I am trying to write a short script to cluster my data via clojure (calling
Mahout classes though). I have my input data in this format (which is an output
from a [php script][1])
format: (tag) (image) (frequency)
tag_sit image_a 0
tag_sit image_b 1
tag_lorem image_a 1
tag_lorem image_b 0
tag_dolor image_a 0
tag_dolor image_b 1
tag_ipsum image_a 1
tag_ipsum image_b 1
tag_amit image_a 1
tag_amit image_b 0
... (more)
Then I write them into a SequenceFile using this script (clojure)
#!./bin/clj
(ns sensei.sequence.core)
(require 'clojure.string)
(require 'clojure.java.io)
(import org.apache.hadoop.conf.Configuration)
(import org.apache.hadoop.fs.FileSystem)
(import org.apache.hadoop.fs.Path)
(import org.apache.hadoop.io.SequenceFile)

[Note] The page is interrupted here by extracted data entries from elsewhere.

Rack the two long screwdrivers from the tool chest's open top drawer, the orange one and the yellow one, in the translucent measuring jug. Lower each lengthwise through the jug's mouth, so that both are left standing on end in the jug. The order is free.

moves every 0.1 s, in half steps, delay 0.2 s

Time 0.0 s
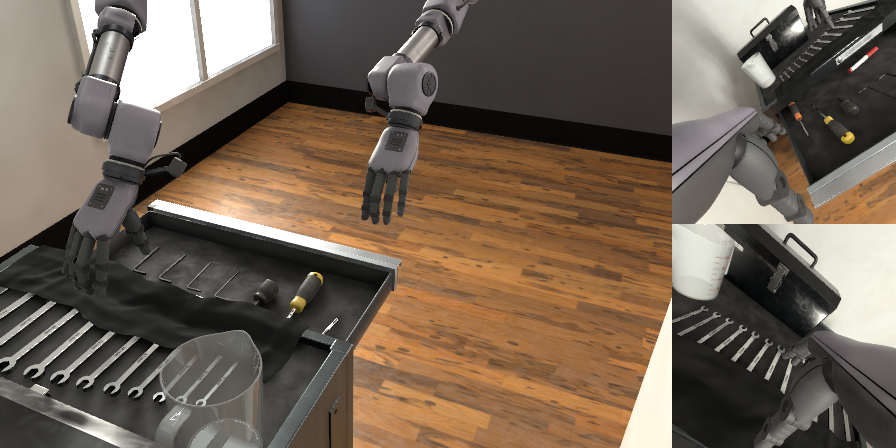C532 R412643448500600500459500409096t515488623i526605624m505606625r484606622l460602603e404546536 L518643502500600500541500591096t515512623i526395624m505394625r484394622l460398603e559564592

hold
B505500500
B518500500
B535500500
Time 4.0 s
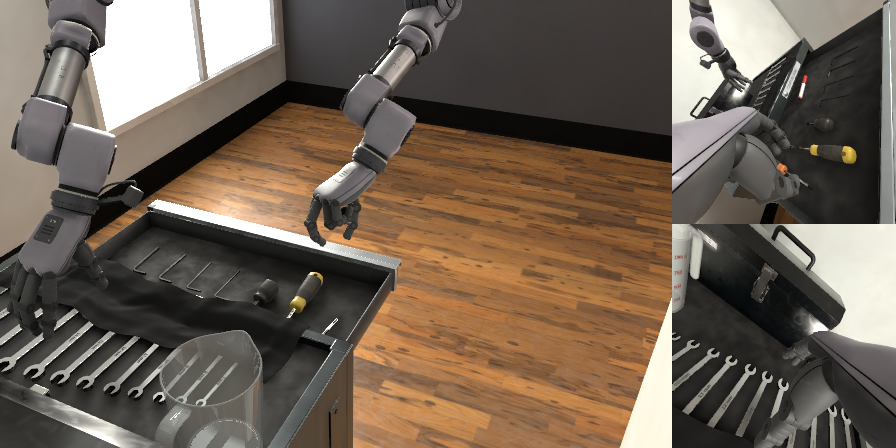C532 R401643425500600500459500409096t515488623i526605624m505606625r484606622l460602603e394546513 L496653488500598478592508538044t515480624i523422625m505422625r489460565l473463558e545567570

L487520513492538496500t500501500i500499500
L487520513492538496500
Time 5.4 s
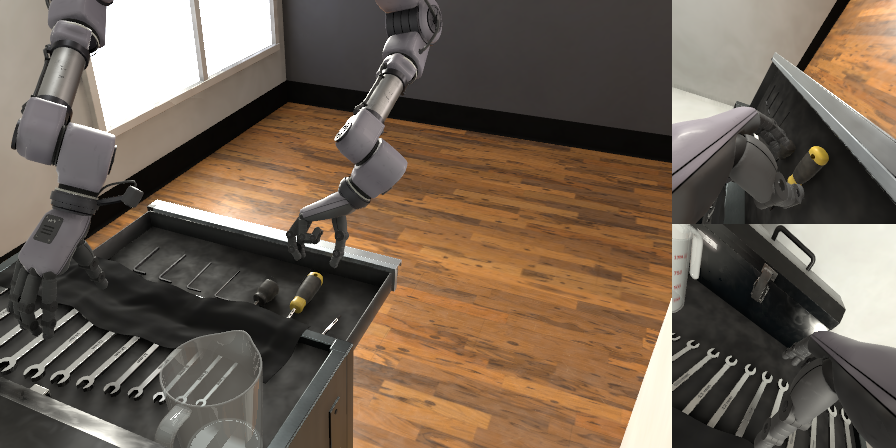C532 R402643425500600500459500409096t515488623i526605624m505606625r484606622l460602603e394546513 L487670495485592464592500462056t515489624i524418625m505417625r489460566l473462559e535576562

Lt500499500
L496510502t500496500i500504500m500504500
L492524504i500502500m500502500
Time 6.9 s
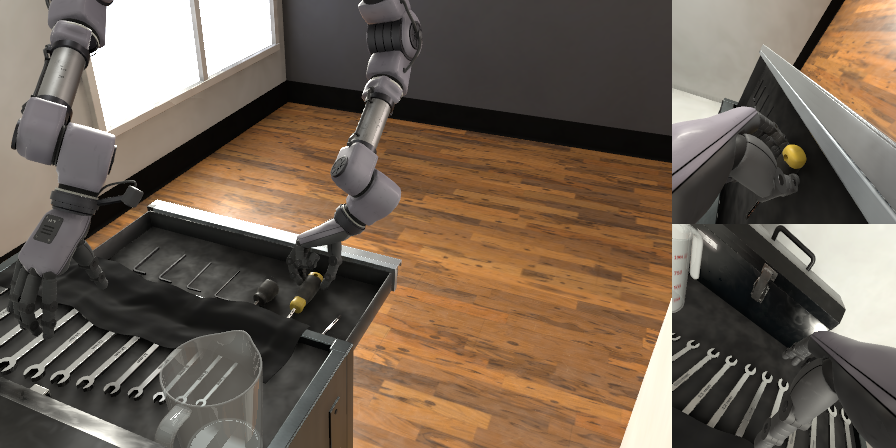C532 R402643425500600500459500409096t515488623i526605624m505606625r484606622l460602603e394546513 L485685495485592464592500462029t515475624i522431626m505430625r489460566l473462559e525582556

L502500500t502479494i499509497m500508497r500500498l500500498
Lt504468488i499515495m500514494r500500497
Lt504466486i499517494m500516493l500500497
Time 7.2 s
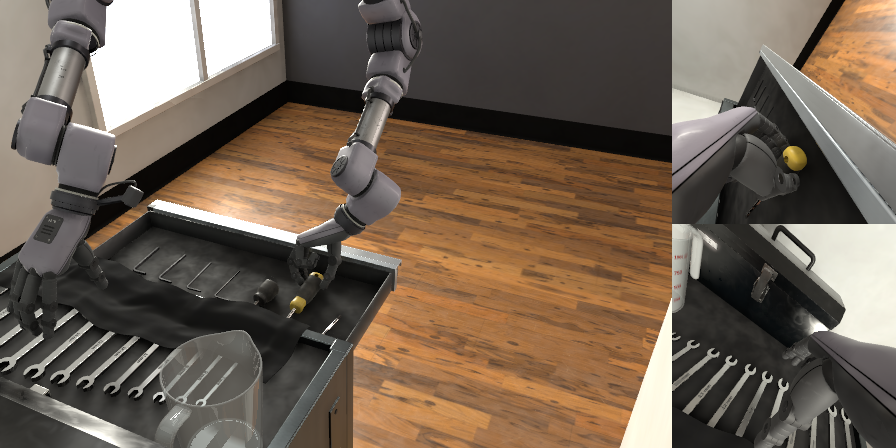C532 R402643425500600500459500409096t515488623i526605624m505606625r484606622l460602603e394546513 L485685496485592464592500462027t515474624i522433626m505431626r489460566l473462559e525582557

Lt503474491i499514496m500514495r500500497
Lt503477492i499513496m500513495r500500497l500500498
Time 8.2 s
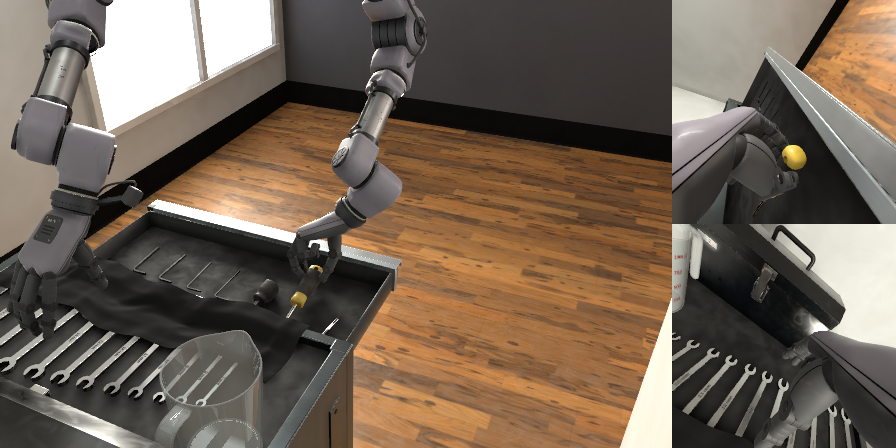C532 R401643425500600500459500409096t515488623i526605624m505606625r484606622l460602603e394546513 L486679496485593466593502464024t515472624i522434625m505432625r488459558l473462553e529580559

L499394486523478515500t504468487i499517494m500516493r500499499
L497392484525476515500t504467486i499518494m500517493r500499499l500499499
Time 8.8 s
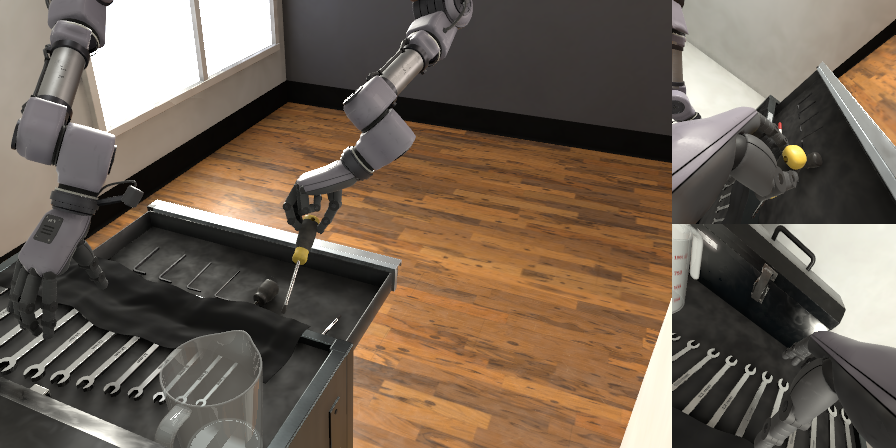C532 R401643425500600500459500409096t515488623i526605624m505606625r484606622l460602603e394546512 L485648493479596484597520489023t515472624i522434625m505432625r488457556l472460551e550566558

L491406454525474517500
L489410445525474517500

(import org.apache.hadoop.io.Text)
(import org.apache.mahout.math.VectorWritable)
(import org.apache.mahout.math.SequentialAccessSparseVector)
(let [output_path (new Path "test/sensei")
hadoop_configuration ((fn []
(let [conf (new Configuration)]
(. conf set "fs.default.name"
"hdfs://127.0.0.1:9000/")
conf)))
hadoop_fs (FileSystem/get hadoop_configuration)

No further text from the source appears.